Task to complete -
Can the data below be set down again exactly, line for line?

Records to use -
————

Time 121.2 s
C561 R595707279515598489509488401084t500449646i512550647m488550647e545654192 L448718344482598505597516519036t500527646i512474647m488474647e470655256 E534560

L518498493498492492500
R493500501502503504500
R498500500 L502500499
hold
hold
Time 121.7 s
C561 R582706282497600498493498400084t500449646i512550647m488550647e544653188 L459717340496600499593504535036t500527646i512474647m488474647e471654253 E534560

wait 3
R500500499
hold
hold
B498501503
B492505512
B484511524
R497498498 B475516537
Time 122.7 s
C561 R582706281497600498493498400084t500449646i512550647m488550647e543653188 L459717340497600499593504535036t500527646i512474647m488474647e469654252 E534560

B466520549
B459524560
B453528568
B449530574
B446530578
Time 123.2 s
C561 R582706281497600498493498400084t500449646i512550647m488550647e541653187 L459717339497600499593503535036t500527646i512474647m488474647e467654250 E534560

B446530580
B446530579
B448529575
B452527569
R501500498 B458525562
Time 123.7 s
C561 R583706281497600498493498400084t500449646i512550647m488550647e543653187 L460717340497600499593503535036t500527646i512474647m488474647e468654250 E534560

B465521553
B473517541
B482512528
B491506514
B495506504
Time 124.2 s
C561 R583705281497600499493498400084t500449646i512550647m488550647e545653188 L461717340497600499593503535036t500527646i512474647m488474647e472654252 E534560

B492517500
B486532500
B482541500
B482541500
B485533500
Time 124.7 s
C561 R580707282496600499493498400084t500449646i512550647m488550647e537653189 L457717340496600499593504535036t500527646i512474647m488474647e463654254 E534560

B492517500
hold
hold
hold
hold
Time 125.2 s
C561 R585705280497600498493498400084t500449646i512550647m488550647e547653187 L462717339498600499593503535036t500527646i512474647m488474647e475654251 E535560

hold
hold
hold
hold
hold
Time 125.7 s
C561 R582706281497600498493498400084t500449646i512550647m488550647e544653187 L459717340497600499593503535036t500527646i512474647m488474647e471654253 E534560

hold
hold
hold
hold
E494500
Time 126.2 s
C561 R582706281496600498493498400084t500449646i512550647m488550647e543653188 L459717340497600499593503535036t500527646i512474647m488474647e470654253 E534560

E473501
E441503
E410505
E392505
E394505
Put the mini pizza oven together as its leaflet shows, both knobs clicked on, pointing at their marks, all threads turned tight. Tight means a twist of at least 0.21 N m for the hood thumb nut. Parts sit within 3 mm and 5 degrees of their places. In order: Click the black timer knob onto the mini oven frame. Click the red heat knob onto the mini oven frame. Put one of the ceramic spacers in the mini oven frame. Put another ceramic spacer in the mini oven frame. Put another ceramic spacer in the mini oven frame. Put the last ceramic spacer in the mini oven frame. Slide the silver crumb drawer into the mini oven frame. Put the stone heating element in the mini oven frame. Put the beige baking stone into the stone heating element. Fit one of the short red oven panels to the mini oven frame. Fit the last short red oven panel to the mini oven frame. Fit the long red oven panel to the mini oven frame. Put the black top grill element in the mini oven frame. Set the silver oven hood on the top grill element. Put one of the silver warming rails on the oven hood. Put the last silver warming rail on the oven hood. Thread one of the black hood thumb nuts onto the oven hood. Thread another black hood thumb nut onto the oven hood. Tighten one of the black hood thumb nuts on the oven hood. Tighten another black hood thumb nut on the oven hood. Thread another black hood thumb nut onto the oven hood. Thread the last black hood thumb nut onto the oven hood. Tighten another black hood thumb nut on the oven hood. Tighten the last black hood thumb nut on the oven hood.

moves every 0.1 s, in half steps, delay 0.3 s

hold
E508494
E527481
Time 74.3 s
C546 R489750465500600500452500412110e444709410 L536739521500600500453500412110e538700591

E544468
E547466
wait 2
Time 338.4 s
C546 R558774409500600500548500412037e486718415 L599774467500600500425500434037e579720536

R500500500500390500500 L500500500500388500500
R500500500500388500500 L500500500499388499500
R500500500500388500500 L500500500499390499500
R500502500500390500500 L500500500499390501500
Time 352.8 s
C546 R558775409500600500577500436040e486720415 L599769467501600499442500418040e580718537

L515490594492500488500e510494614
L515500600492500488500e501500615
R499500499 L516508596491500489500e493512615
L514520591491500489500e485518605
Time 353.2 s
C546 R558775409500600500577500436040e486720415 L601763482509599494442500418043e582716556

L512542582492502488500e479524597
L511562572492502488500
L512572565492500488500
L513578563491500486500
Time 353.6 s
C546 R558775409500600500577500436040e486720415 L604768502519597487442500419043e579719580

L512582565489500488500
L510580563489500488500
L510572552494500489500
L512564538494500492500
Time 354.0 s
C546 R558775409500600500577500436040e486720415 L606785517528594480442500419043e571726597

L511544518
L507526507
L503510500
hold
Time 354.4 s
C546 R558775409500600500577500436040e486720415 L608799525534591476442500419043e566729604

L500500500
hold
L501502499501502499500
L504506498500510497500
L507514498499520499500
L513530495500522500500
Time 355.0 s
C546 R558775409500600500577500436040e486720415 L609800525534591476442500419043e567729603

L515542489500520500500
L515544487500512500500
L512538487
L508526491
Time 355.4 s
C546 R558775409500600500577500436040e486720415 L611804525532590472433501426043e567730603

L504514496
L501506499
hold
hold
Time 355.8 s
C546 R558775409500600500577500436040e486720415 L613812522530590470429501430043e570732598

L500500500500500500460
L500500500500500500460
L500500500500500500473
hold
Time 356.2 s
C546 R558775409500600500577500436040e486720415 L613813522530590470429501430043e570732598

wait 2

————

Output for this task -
Time 121.2 s
C561 R595707279515598489509488401084t500449646i512550647m488550647e545654192 L448718344482598505597516519036t500527646i512474647m488474647e470655256 E534560

L518498493498492492500
R493500501502503504500
R498500500 L502500499
hold
hold
Time 121.7 s
C561 R582706282497600498493498400084t500449646i512550647m488550647e544653188 L459717340496600499593504535036t500527646i512474647m488474647e471654253 E534560

wait 3
R500500499
hold
hold
B498501503
B492505512
B484511524
R497498498 B475516537
Time 122.7 s
C561 R582706281497600498493498400084t500449646i512550647m488550647e543653188 L459717340497600499593504535036t500527646i512474647m488474647e469654252 E534560

B466520549
B459524560
B453528568
B449530574
B446530578
Time 123.2 s
C561 R582706281497600498493498400084t500449646i512550647m488550647e541653187 L459717339497600499593503535036t500527646i512474647m488474647e467654250 E534560

B446530580
B446530579
B448529575
B452527569
R501500498 B458525562
Time 123.7 s
C561 R583706281497600498493498400084t500449646i512550647m488550647e543653187 L460717340497600499593503535036t500527646i512474647m488474647e468654250 E534560

B465521553
B473517541
B482512528
B491506514
B495506504
Time 124.2 s
C561 R583705281497600499493498400084t500449646i512550647m488550647e545653188 L461717340497600499593503535036t500527646i512474647m488474647e472654252 E534560

B492517500
B486532500
B482541500
B482541500
B485533500
Time 124.7 s
C561 R580707282496600499493498400084t500449646i512550647m488550647e537653189 L457717340496600499593504535036t500527646i512474647m488474647e463654254 E534560

B492517500
hold
hold
hold
hold
Time 125.2 s
C561 R585705280497600498493498400084t500449646i512550647m488550647e547653187 L462717339498600499593503535036t500527646i512474647m488474647e475654251 E535560

hold
hold
hold
hold
hold
Time 125.7 s
C561 R582706281497600498493498400084t500449646i512550647m488550647e544653187 L459717340497600499593503535036t500527646i512474647m488474647e471654253 E534560

hold
hold
hold
hold
E494500
Time 126.2 s
C561 R582706281496600498493498400084t500449646i512550647m488550647e543653188 L459717340497600499593503535036t500527646i512474647m488474647e470654253 E534560

E473501
E441503
E410505
E392505
E394505
Put the mini pizza oven together as its leaflet shows, both knobs clicked on, pointing at their marks, all threads turned tight. Tight means a twist of at least 0.21 N m for the hood thumb nut. Parts sit within 3 mm and 5 degrees of their places. In order: Click the black timer knob onto the mini oven frame. Click the red heat knob onto the mini oven frame. Put one of the ceramic spacers in the mini oven frame. Put another ceramic spacer in the mini oven frame. Put another ceramic spacer in the mini oven frame. Put the last ceramic spacer in the mini oven frame. Slide the silver crumb drawer into the mini oven frame. Put the stone heating element in the mini oven frame. Put the beige baking stone into the stone heating element. Fit one of the short red oven panels to the mini oven frame. Fit the last short red oven panel to the mini oven frame. Fit the long red oven panel to the mini oven frame. Put the black top grill element in the mini oven frame. Set the silver oven hood on the top grill element. Put one of the silver warming rails on the oven hood. Put the last silver warming rail on the oven hood. Thread one of the black hood thumb nuts onto the oven hood. Thread another black hood thumb nut onto the oven hood. Tighten one of the black hood thumb nuts on the oven hood. Tighten another black hood thumb nut on the oven hood. Thread another black hood thumb nut onto the oven hood. Thread the last black hood thumb nut onto the oven hood. Tighten another black hood thumb nut on the oven hood. Tighten the last black hood thumb nut on the oven hood.

moves every 0.1 s, in half steps, delay 0.3 s

hold
E508494
E527481
Time 74.3 s
C546 R489750465500600500452500412110e444709410 L536739521500600500453500412110e538700591

E544468
E547466
wait 2
Time 338.4 s
C546 R558774409500600500548500412037e486718415 L599774467500600500425500434037e579720536

R500500500500390500500 L500500500500388500500
R500500500500388500500 L500500500499388499500
R500500500500388500500 L500500500499390499500
R500502500500390500500 L500500500499390501500
Time 352.8 s
C546 R558775409500600500577500436040e486720415 L599769467501600499442500418040e580718537

L515490594492500488500e510494614
L515500600492500488500e501500615
R499500499 L516508596491500489500e493512615
L514520591491500489500e485518605
Time 353.2 s
C546 R558775409500600500577500436040e486720415 L601763482509599494442500418043e582716556

L512542582492502488500e479524597
L511562572492502488500
L512572565492500488500
L513578563491500486500
Time 353.6 s
C546 R558775409500600500577500436040e486720415 L604768502519597487442500419043e579719580

L512582565489500488500
L510580563489500488500
L510572552494500489500
L512564538494500492500
Time 354.0 s
C546 R558775409500600500577500436040e486720415 L606785517528594480442500419043e571726597

L511544518
L507526507
L503510500
hold
Time 354.4 s
C546 R558775409500600500577500436040e486720415 L608799525534591476442500419043e566729604

L500500500
hold
L501502499501502499500
L504506498500510497500
L507514498499520499500
L513530495500522500500
Time 355.0 s
C546 R558775409500600500577500436040e486720415 L609800525534591476442500419043e567729603

L515542489500520500500
L515544487500512500500
L512538487
L508526491
Time 355.4 s
C546 R558775409500600500577500436040e486720415 L611804525532590472433501426043e567730603

L504514496
L501506499
hold
hold
Time 355.8 s
C546 R558775409500600500577500436040e486720415 L613812522530590470429501430043e570732598

L500500500500500500460
L500500500500500500460
L500500500500500500473
hold
Time 356.2 s
C546 R558775409500600500577500436040e486720415 L613813522530590470429501430043e570732598

wait 2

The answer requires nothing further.